Have you noticed people wanting to pay less for video production services? From the big boys to the non-profits down the street? Some chop shops are filling that niche, but what does that mean for the rest of us? In this blog post, we’ll look at video marketing trends and see if there’s room for change.
I recently had a production company that creates a well know reality series on a major cable network contact me for a half day of camera work for $250. I’ve run into that low of offer for a full day’s work as well. While it could work for someone starting out, it brings up a multitude of problems. For one, the half day of work is a myth, after prep and travel, your day is spent. But that’s also simply not enough for the freelancer or production company to function when you include the cost of equipment, marketing, dues, healthcare, etc.
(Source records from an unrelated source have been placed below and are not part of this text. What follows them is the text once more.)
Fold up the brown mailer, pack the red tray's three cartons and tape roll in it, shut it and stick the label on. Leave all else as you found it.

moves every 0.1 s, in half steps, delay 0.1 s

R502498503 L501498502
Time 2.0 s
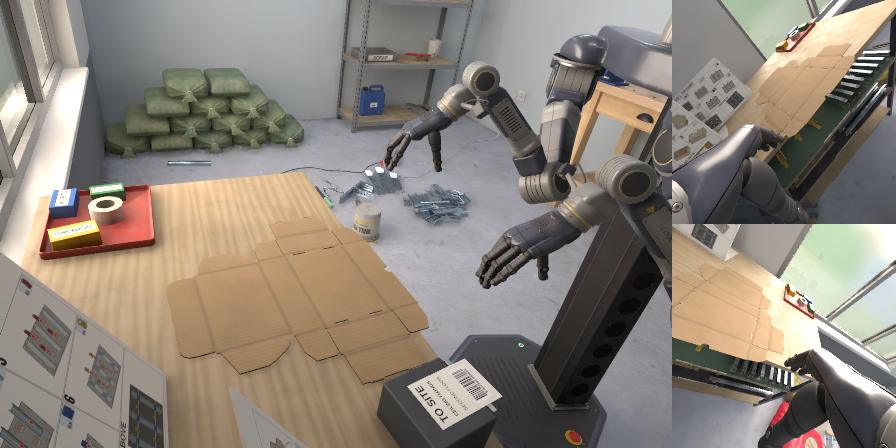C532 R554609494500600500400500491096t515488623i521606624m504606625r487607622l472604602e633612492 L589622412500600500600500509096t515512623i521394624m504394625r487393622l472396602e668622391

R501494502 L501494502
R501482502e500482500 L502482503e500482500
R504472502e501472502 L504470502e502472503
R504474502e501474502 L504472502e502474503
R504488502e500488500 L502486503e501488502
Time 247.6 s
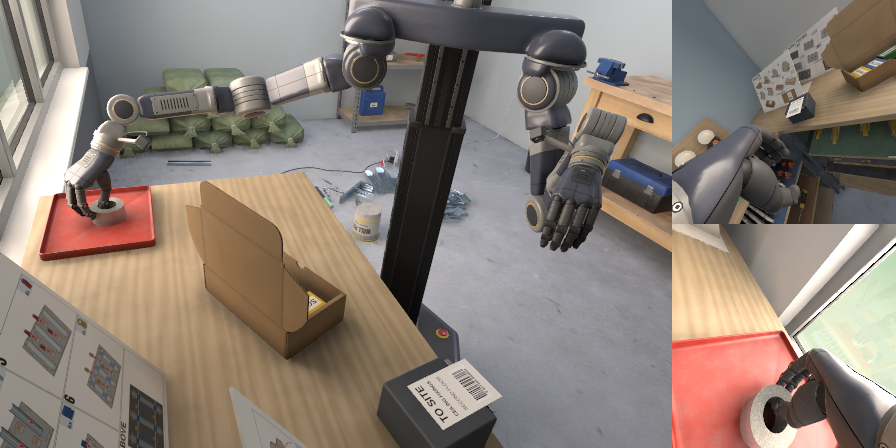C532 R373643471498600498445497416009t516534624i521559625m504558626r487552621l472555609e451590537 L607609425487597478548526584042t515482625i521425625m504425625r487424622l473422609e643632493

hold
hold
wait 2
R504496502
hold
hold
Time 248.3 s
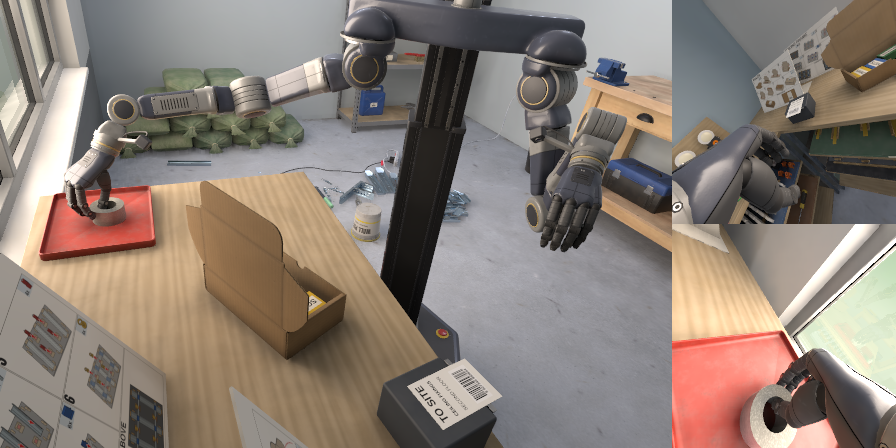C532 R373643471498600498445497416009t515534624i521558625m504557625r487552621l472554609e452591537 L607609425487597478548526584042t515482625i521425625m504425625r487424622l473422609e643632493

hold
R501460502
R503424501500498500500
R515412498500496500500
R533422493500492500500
Companies are popping up to meet that need. Companies like Pixel Fish, Demand Studios, Knowlera. These companies rely on a large database of independent producers, camera operators who are willing to work at a cut rate in order to offer their client a very inexpensive product. A few of these companies offer livable payment levels if you work with them in bulk, however, most do not offer rates at a sustainable level. They do meet the needs of a niche market.
On a larger scale, there are companies willing to pay an appropriate rate, but it seems like the national conversation about the increasing divide between the middle and upper class also applies to the film and television industry. The good paying film and media jobs are getting fewer and farther between.
Part of this has to do with the cost of equipment coming down, which, lets face it, has been overpriced. I remember paying $400 for a one foot long custom monitor cable for a studio camera about 10 years ago, or $25,000 to $50,000 for color correction software. And these are just low budget examples.
The broadcast verses cable verses the internet is another factor. Ad dollars spent on most forms of television dropped while ad spending for cable increased by 5% the first quarter of 2013 compared to the first quarter of 2012.
The slowed economy has likely played a part too. According to ComScore, video views have increased by 1290% since 2006. However, ComScore’s research also notes that ad dollars for video marketing have fallen notably behind the amount of video being viewed, as indicated in this graph:
But research also indicates that advertisers simply don’t trust internet video advertising yet like they do the old standbys, broadcast and cable.
So what does all this mean?
First, there are market places for video that are not being taken advantage of. It’s up to us as professionals to find them.
Second, our clients need to be educated. Video is effective at making them money, whether by entertaining or by direct solicitation. We need to identify those ways and talk our clients about them.
Third, hiring someone at a cut rate, whether a large company or a local outfit comes at a cost. A well studied and exacted media piece is far more effective than a quick edit filled with stock footage. Successful companies still understand this and know paying extra for experience and specialized services will equal a greater return.
In summary chop shops and those new to the business can and will manufacture video at a cut rate that is less effective and not sustainable. It’s up to us as production and post facilities to either seek out the fewer clients who know the difference effective media can make or educate the large group of “middle class” clients about the increasingly underutilized world of video marketing.